# How do you evaluate  e^( ( pi)/2 i) - e^( ( 2 pi)/3 i) using trigonometric functions?

Jan 10, 2017

The value of this expression is $\frac{1}{2} + \left(1 - \frac{\sqrt{3}}{2}\right) i$

#### Explanation:

To evaluate this expression you have to write the complex numbers in algebraic form.
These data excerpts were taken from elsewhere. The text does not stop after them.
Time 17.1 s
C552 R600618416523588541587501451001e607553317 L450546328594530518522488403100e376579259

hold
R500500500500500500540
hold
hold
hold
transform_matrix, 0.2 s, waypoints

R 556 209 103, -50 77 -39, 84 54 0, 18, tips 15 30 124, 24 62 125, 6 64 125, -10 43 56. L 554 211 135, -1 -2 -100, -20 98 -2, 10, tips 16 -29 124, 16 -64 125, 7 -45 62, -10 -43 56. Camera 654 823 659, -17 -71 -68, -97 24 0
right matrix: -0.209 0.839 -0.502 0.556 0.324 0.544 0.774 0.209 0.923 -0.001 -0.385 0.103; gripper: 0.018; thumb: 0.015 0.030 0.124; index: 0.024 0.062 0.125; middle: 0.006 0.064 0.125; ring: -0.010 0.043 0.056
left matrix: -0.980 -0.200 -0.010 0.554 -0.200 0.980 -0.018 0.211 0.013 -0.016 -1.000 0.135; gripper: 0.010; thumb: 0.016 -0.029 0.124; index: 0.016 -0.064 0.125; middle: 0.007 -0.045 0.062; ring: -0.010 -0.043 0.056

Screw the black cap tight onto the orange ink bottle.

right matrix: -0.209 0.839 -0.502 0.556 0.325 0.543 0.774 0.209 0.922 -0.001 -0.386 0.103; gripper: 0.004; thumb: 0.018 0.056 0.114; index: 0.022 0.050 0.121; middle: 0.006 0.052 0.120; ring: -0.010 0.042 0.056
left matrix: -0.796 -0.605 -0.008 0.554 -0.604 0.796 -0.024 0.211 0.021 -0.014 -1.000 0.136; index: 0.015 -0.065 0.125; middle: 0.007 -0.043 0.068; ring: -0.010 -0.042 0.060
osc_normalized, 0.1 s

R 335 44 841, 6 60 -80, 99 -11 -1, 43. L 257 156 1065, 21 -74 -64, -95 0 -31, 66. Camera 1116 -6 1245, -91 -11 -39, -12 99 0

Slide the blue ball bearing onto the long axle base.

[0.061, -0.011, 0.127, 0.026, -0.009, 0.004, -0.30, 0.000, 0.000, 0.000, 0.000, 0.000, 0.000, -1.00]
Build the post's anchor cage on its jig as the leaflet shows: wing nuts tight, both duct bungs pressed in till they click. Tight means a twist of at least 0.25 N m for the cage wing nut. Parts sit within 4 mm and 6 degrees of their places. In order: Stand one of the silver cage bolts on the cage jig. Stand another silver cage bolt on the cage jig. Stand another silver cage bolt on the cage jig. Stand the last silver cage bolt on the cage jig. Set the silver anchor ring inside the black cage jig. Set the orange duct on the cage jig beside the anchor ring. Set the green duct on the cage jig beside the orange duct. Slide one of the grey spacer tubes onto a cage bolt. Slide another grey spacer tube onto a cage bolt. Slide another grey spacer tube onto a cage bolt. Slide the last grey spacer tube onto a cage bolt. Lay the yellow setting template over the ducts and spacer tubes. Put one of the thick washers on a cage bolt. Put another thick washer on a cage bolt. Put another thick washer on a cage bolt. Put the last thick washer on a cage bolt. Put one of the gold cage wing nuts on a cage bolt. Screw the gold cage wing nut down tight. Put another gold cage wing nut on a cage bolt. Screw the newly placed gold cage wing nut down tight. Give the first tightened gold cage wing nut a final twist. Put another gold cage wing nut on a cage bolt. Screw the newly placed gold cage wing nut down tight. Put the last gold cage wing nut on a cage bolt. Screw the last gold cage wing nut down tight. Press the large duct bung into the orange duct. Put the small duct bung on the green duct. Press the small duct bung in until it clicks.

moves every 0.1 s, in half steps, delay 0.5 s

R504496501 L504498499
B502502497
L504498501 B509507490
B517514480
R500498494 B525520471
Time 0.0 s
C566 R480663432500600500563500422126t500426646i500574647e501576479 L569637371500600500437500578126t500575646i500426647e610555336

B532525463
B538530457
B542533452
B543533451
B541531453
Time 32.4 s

To do this you use the identity:

## ${e}^{\varphi i} = \cos \varphi + i \sin \varphi$

In the given example we get:

${e}^{\frac{\pi}{2} i} - {e}^{\frac{2 \pi}{3} i} = \left(\cos \left(\frac{\pi}{2}\right) + i \sin \left(\frac{\pi}{2}\right)\right) - \left(\cos \left(\frac{2 \pi}{3}\right) + i \sin \left(\frac{2 \pi}{3}\right)\right) =$

$= i - \left(\cos \left(\pi - \frac{\pi}{3}\right) + i \sin \left(\pi - \frac{\pi}{3}\right)\right) =$

$= i - \left(- \cos \left(\frac{\pi}{3}\right) + i \sin \left(\frac{\pi}{3}\right)\right) =$

$= i + \cos \left(\frac{\pi}{3}\right) - i \sin \left(\frac{\pi}{3}\right) =$

$i + \frac{1}{2} - \frac{\sqrt{3}}{2} \cdot i = \frac{1}{2} + \left(1 - \frac{\sqrt{3}}{2}\right) i$